Post by Eurydice on Mar 17, 2008 10:26:47 GMT -5
It was nearly a day now, since Valas had brought her to relative safety at the hands of his employer, lord so-and-so, and Kirjava was only just beginning to catch her breath.
It wasn't just the characteristic dizzy haze of her illness, now receding, keeping her disoriented, nor was it the mad dash to get across the border, but rather the whirlwind change in her life that had started abruptly, a few days ago, when the tall, pale stranger with red hair burst in on her and derailed her life. She hadn't been able to think, at the time, that she was terrified, that this might have some lasting effect on her-- self-preservation had been her only concern at the time. He needed a place to hide, and she would provide it without screaming for the guard; it was a simple exchange.

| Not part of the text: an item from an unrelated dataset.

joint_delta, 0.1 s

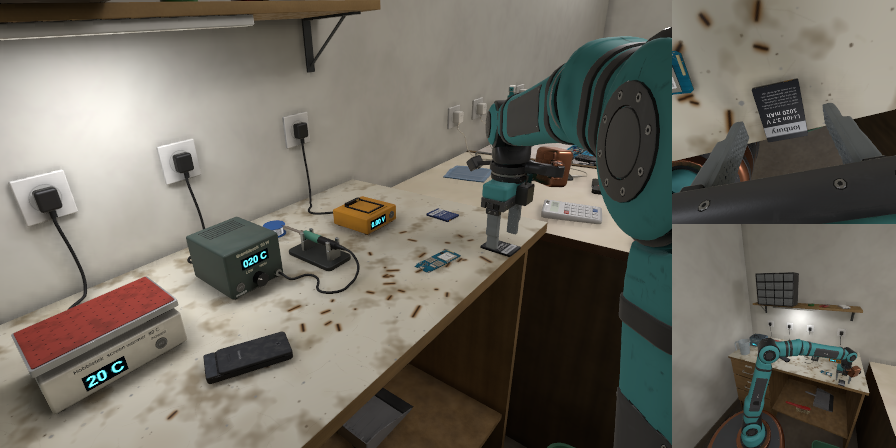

Now, she was sitting in some impenetrable keep, in her own room, with fine linen sheets and a soft mattress cradling her. Someone even stood guard outside her door, as if she had reason to fear for her safety from anyone in this place. Valas had introduced her to his master when they'd first arrived, promising that they would talk soon.
For her part, Kiri didn't know what to do with herself but lie in her room, recover her strength, and wait to wake up from what was surely an impossible dream.
She couldn't even begin to think of what she was going to do now.
The problem was, she had spent so long on the run, so many years able to focus on nothing but fleeing for her life, that there was nothing else of her left. She carried the scraps of her former life with her-- the rapier her father had made for her birthday once hung at her side; her familiar, Wildeor, trotted behind her or curled up in her bag, next to the few spell components she could afford; the clothes on her back had been washed and mended by hand a hundred times; the ring on her left middle finger hugged her flesh, an extension of herself; and that was her everything. Her skin was pale as death, for she rarely ventured out in daylight; her coal black hair was snipped at a nondescript, unfashionable shoulder-length cut, which she did whenever it grew too long to manage otherwise; and even in this fortified sanctuary, her eyes roamed the walls and doors restlessly, constantly seeking her pursuers.
She had nothing but her flight to cling to. Her family and her only friends were buried half a world away. She had no hobbies, no special talents that weren't purely to aid in her avoiding detection, no purpose but survival, and hell, she wasn't even sure why she was so desperate to survive anymore.
She considered Valas with muted envy. He had been granted a new lease on life. He had been given direction, a master, a purpose, access to any material possessions that he needed, and beyond that, the knowledge that what he was doing would have an impact on the world around him. Perhaps he loved having that role, glad for a chance to serve in his own way, and perhaps he was just resigned to it, for he had known little else in this lifetime.
She envied the fancy dagger at his side, the new task he was given every week or month, the way people stepped out of his way, in this place, for fear and respect; she envied the knowing look given him by the older man who had met them at the border, silent and swift, and the favoring glance of his pretty elf companion. But most, she envied Valas for having a lord to serve, protective, paternal, all-seeing. She remembered having direction like that, a lifetime ago. She had known then that she would have to give it up some day, and she knew, on some level, that it would pain her, but then that security and belonging was wrenched away prematurely, and she was left with nothing but her two feet to carry her as far away as she could manage.
She missed being smart, doing well at her classes and earning a pat on the back. She missed her peers and those fierce, pointless, intellectual debates that they had shared. She missed her brother and sister. She missed doing something that, she thought, mattered.
Worst of all, she had not thought of any of these things in years, but seeing her new guardian here with that same wealth and security and purpose and respect threw their absence in her life into such sharp relief, and she wondered if Valas really knew how lucky he was.
With some effort, she got up from the bed. At the far end of the room, there was a desk and bookshelf, amply supplied with paper and pen. She sat, flexed stiff fingers, and began to write.